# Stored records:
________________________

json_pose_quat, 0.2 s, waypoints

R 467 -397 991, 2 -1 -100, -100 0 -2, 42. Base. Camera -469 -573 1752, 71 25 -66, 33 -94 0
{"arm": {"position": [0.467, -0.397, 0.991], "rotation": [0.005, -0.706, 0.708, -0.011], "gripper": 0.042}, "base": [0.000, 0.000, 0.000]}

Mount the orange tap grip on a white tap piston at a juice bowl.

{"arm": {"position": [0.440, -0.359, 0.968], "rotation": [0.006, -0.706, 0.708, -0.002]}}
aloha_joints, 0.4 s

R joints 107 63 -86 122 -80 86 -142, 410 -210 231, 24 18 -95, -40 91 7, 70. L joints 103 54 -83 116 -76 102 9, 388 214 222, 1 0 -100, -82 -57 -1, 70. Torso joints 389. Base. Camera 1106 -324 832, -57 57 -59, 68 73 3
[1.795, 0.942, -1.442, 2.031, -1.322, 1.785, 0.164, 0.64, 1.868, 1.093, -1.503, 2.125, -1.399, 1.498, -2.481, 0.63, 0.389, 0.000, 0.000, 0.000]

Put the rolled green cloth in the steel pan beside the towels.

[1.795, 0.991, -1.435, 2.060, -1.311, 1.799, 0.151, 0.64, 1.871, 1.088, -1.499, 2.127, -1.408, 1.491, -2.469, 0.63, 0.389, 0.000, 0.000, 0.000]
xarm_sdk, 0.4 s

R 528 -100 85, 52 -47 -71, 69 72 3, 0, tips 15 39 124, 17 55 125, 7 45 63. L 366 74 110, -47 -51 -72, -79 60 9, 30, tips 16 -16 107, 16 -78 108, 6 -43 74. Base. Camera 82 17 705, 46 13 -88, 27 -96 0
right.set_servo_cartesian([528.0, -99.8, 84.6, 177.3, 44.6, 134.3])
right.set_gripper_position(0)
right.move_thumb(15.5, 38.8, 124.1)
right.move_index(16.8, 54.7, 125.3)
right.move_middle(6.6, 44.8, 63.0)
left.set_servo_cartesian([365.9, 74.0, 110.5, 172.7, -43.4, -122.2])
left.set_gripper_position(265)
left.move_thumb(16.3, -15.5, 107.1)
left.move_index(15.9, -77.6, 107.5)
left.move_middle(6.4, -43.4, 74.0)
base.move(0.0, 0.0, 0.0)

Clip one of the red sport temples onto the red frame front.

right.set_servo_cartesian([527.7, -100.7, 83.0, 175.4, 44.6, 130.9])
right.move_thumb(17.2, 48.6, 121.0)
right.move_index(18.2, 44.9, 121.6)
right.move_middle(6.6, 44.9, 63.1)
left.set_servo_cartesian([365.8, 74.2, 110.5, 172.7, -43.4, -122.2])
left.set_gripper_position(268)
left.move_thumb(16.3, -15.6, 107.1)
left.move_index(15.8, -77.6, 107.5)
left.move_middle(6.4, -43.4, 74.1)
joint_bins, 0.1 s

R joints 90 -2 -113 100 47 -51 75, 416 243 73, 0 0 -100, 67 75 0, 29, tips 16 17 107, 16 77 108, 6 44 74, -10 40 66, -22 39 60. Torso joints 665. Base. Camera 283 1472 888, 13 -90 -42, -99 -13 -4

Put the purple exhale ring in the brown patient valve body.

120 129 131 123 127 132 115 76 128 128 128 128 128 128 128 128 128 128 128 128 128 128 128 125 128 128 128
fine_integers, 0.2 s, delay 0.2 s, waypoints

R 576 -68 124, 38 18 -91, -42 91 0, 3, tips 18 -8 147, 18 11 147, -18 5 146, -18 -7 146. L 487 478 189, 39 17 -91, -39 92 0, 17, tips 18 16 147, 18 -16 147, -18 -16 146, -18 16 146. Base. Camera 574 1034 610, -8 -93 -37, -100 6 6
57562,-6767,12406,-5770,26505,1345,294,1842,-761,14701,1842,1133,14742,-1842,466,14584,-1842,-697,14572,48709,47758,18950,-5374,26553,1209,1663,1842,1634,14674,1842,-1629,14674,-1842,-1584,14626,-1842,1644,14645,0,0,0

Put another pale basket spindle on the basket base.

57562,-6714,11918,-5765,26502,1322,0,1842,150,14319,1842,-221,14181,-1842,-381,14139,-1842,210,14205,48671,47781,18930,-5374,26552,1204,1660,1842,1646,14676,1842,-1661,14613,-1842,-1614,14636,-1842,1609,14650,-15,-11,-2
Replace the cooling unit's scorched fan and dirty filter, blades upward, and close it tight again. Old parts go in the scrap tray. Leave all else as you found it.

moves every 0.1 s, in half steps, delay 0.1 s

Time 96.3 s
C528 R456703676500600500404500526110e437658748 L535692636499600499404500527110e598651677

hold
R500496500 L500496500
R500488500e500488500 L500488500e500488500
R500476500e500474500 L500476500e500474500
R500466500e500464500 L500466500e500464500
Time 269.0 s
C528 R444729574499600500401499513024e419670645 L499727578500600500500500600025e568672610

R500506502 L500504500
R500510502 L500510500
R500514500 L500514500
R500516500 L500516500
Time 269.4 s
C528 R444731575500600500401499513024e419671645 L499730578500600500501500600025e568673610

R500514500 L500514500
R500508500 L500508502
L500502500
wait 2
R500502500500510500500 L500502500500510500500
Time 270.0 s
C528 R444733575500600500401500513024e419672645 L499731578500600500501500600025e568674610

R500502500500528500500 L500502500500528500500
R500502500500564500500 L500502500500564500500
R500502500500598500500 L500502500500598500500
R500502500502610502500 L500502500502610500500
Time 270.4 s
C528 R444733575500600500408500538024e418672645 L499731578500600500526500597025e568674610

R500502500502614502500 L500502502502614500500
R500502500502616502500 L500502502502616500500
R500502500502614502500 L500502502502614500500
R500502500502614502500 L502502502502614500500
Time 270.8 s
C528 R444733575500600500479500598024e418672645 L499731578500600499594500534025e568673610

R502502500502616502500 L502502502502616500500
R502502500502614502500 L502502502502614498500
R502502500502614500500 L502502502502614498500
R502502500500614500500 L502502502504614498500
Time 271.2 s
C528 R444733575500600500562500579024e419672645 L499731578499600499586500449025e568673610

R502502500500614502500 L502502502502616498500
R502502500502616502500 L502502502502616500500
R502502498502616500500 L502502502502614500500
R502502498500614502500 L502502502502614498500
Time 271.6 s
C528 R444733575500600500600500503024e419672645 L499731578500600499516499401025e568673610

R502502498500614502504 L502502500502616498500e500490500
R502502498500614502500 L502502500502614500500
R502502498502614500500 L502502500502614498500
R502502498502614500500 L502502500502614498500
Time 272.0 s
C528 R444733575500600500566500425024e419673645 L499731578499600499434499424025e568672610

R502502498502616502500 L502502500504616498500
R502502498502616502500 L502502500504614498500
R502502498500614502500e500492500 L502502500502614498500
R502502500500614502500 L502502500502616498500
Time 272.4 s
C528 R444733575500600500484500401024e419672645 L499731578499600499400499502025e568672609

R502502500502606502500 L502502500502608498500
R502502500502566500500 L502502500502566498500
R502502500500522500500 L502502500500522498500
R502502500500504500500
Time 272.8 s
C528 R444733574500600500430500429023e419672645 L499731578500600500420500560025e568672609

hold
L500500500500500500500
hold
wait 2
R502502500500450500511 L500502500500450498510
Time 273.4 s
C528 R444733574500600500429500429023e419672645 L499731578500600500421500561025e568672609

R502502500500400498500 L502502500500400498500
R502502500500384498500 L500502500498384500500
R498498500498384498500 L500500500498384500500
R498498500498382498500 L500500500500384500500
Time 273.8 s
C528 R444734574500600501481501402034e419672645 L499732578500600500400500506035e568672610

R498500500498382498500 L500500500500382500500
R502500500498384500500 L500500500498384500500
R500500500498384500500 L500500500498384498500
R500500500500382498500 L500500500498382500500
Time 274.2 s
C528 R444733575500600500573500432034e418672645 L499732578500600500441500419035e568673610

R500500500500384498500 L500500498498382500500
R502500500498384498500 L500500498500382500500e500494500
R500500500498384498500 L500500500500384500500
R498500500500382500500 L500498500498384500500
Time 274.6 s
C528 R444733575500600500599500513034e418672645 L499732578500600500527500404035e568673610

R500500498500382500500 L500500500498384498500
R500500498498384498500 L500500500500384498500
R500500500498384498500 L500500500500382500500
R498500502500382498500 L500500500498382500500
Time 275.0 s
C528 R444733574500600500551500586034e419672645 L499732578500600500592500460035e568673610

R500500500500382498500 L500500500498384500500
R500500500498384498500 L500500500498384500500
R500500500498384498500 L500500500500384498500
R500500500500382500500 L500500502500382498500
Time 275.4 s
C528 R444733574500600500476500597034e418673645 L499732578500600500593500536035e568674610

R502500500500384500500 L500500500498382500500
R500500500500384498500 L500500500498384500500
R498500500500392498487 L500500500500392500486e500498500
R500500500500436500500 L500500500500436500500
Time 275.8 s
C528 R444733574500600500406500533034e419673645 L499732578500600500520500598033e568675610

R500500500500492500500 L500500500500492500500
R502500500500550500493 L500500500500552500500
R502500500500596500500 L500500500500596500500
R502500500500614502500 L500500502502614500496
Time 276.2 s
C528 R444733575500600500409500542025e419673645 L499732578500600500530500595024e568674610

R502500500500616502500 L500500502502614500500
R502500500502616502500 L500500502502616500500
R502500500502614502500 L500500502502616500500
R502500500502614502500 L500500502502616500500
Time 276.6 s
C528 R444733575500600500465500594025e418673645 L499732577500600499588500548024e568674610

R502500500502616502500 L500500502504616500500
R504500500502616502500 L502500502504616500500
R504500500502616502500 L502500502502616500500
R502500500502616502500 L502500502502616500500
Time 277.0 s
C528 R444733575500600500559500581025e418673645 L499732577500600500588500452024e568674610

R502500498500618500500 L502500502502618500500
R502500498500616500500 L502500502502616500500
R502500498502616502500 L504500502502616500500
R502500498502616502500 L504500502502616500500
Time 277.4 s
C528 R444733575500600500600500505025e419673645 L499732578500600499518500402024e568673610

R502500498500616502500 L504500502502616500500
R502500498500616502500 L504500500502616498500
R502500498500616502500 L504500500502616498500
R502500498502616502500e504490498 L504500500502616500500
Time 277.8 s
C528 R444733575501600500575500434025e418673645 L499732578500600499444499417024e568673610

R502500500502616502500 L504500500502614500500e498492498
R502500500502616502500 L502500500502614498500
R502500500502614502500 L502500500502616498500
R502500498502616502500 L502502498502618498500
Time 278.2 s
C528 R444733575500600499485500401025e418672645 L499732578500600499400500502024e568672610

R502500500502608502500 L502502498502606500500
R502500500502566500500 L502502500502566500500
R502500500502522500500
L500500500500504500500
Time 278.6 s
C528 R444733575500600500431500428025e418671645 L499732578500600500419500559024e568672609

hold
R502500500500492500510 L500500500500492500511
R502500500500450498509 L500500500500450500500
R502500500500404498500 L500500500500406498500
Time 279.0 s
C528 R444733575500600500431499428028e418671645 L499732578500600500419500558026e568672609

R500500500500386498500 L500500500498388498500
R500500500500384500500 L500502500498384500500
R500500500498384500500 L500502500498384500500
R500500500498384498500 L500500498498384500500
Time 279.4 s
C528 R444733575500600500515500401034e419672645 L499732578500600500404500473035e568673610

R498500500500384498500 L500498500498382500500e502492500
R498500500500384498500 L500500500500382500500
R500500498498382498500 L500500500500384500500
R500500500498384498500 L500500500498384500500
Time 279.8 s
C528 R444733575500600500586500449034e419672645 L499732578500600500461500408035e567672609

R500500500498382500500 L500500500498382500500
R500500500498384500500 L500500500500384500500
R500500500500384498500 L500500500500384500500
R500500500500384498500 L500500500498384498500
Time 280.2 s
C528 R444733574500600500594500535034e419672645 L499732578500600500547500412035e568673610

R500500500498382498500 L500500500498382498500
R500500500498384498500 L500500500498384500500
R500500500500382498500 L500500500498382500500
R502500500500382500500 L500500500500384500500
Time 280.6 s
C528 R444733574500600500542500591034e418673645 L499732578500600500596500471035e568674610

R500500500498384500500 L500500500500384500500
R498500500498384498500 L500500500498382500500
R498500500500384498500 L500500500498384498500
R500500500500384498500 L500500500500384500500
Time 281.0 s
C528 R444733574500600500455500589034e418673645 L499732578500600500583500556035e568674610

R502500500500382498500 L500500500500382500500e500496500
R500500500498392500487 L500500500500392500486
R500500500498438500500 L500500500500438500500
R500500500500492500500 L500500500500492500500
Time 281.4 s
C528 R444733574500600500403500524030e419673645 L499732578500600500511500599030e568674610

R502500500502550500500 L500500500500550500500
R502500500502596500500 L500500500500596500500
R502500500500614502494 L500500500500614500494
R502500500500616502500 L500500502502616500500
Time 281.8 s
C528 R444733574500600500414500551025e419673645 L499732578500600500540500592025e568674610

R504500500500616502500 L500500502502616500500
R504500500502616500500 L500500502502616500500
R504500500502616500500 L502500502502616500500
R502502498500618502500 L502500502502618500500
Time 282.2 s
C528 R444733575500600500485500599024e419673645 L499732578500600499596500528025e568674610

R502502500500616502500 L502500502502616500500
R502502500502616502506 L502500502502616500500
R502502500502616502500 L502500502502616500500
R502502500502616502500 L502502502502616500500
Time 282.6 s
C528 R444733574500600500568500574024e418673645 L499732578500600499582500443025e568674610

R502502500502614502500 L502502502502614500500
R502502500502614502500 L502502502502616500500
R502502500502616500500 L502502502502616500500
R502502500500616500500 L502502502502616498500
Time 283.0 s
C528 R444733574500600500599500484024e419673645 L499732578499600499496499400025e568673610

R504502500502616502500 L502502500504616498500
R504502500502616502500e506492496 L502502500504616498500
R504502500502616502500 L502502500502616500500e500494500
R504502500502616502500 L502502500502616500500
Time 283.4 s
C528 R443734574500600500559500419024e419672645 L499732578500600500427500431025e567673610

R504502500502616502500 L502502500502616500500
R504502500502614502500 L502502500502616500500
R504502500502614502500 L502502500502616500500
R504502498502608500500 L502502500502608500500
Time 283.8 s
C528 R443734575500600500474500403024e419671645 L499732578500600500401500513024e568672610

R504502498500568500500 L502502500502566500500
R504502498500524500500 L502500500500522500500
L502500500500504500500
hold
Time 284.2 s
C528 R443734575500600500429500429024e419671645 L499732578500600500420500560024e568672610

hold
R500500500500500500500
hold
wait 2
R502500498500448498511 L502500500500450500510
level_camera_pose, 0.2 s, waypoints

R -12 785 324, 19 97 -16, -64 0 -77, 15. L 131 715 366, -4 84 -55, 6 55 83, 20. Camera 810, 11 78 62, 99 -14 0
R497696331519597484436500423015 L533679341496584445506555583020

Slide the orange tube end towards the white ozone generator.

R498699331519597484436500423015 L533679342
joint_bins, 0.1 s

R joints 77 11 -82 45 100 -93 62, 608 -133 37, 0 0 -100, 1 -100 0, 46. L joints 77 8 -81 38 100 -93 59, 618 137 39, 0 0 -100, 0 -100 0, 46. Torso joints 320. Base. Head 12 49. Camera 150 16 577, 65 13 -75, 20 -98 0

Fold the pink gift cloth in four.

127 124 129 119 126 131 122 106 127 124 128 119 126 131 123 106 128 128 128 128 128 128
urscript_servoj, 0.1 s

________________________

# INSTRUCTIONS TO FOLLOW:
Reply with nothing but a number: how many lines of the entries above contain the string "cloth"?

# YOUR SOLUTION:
2